OK, still new to github, so I wasn't sure how the whole revert vs. rollback was implemented , so I committed a revert of my original commit via (2e76d00).

But, I then mistakenly committed 6789b1d, so I used another revert, 31cada0, to roll that back as well.

I then committed 6999de5, which contains the changes for pos_vert,pos_horz, with the pre-existing "not exists" clause in place, but after testing after a build via ckbuilder.jar it would seem that ckbuilder.jar is setting icon objects that specifically reference the "offset" property (vs the offset_vert property that I introduced), so I reverted that back via f935630.

I then introduced the new method parameter (leaving all previous parameters named as they were). That was comit 000198b, but without the "override" property/logic this is a useless "fix", so I went ahead and committed that change in 50200d7.

I opened two tickets: 10206 and 10208 trying to keep them separated as you suggested but one is pretty useless without the other, so put this both in this single pull request.

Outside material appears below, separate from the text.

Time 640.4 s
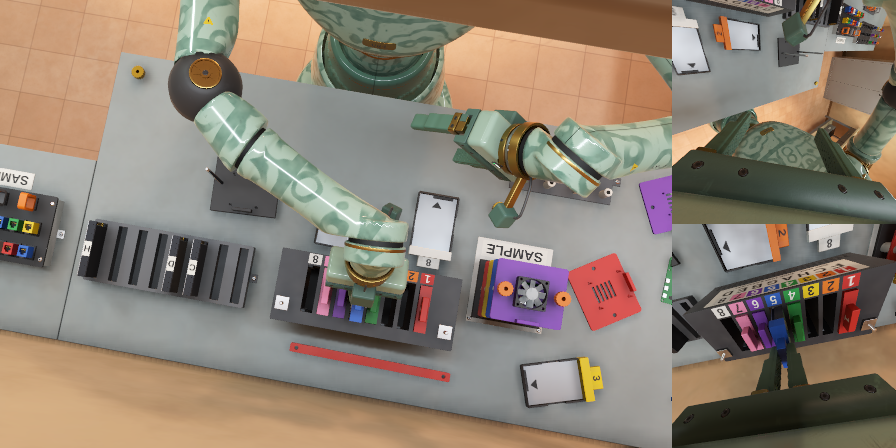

Here is the example where it is of use. I've created a custom skin. I load that skin via a config wherein I specify skin={nameofmyskin}. Making this a "run-time skin" (vs one that was built into ckeditor.js via ckbuilder.jar).

Why I don't want to "build" it is because it is just a single piece of a larger website, and I'm leveraging image files that aren't available at "build time", only run-time. Doing it this way allows me to drop-in new "default full builds" of CKEditor as they come available, then just dump my skin directory into the skins folder. At init, my skin's skin.js is run, where I have a series of CKEDITOR.skins.addIcon() calls. Since these calls reference icons from existing corporate sprites image (not laid out in a single column) I need to be able to specify both a pos-x and pos-y, and since this is runner after any "built" skin runs, it needs the ability to "override" values set by ckbuilder.jar.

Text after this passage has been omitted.